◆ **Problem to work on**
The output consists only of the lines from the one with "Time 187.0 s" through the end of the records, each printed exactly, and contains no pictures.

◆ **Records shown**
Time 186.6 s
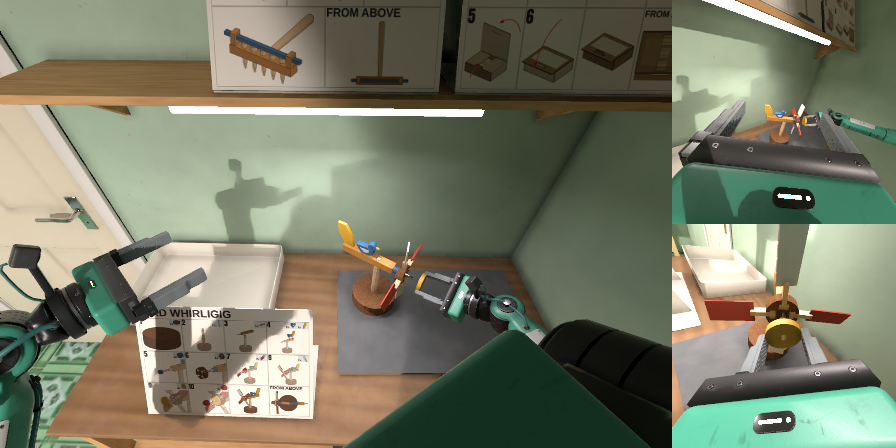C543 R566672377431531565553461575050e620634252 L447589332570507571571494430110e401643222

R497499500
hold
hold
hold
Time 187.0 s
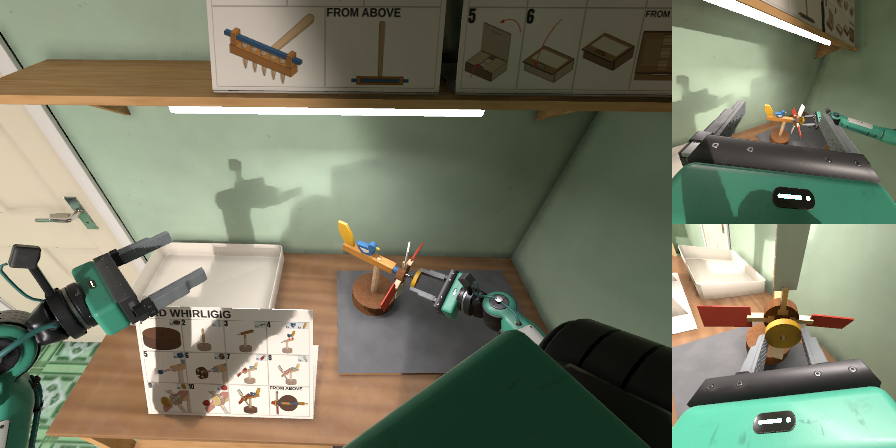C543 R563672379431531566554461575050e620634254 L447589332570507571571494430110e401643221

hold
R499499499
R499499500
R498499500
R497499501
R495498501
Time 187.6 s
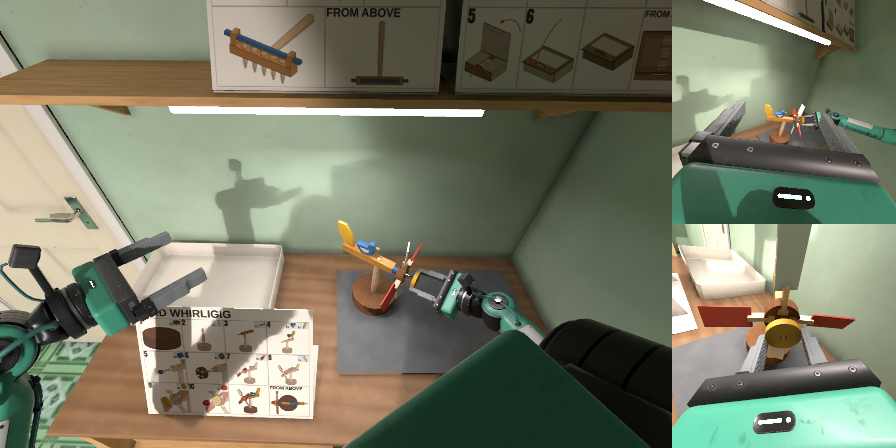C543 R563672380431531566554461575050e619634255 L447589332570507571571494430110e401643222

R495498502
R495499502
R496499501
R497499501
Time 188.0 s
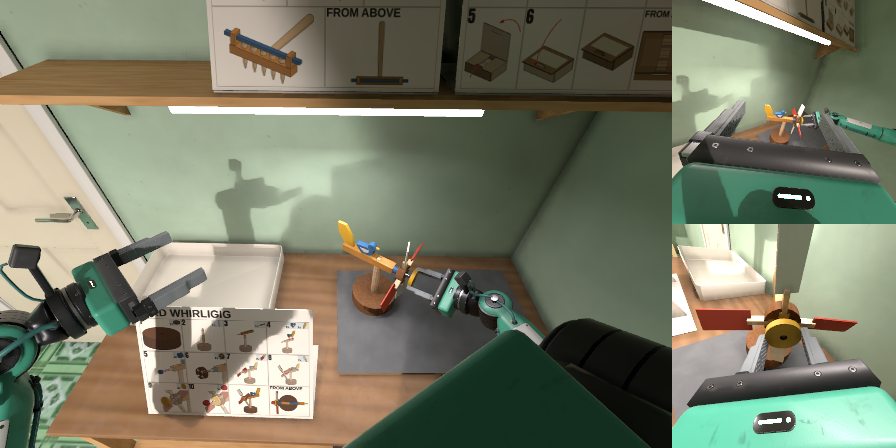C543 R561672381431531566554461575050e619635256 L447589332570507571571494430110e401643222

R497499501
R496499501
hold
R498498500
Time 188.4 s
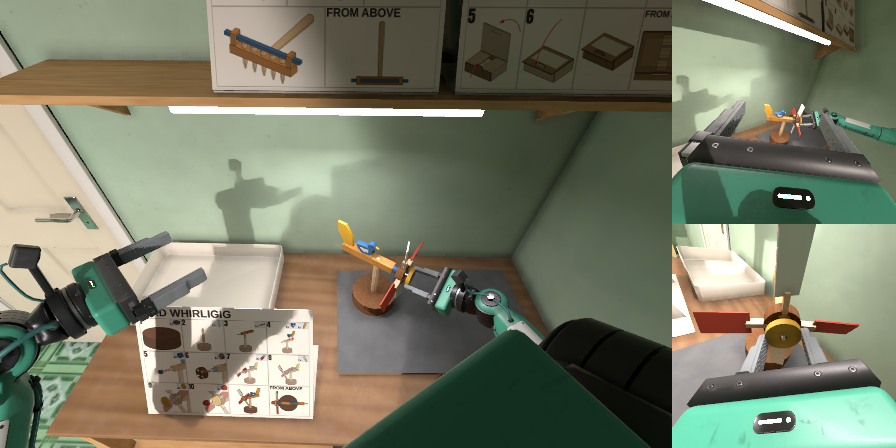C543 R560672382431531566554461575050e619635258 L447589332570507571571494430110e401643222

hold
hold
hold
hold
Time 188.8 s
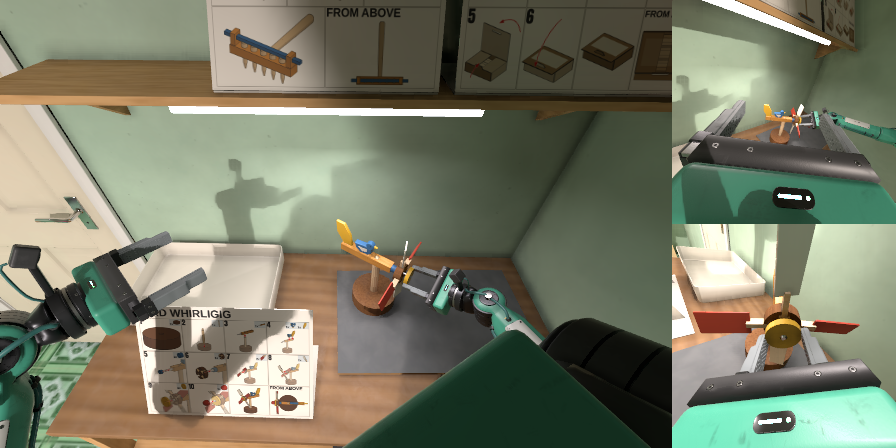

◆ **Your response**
Time 187.0 s
C543 R563672379431531566554461575050e620634254 L447589332570507571571494430110e401643221

hold
R499499499
R499499500
R498499500
R497499501
R495498501
Time 187.6 s
C543 R563672380431531566554461575050e619634255 L447589332570507571571494430110e401643222

R495498502
R495499502
R496499501
R497499501
Time 188.0 s
C543 R561672381431531566554461575050e619635256 L447589332570507571571494430110e401643222

R497499501
R496499501
hold
R498498500
Time 188.4 s
C543 R560672382431531566554461575050e619635258 L447589332570507571571494430110e401643222

hold
hold
hold
hold
Time 188.8 s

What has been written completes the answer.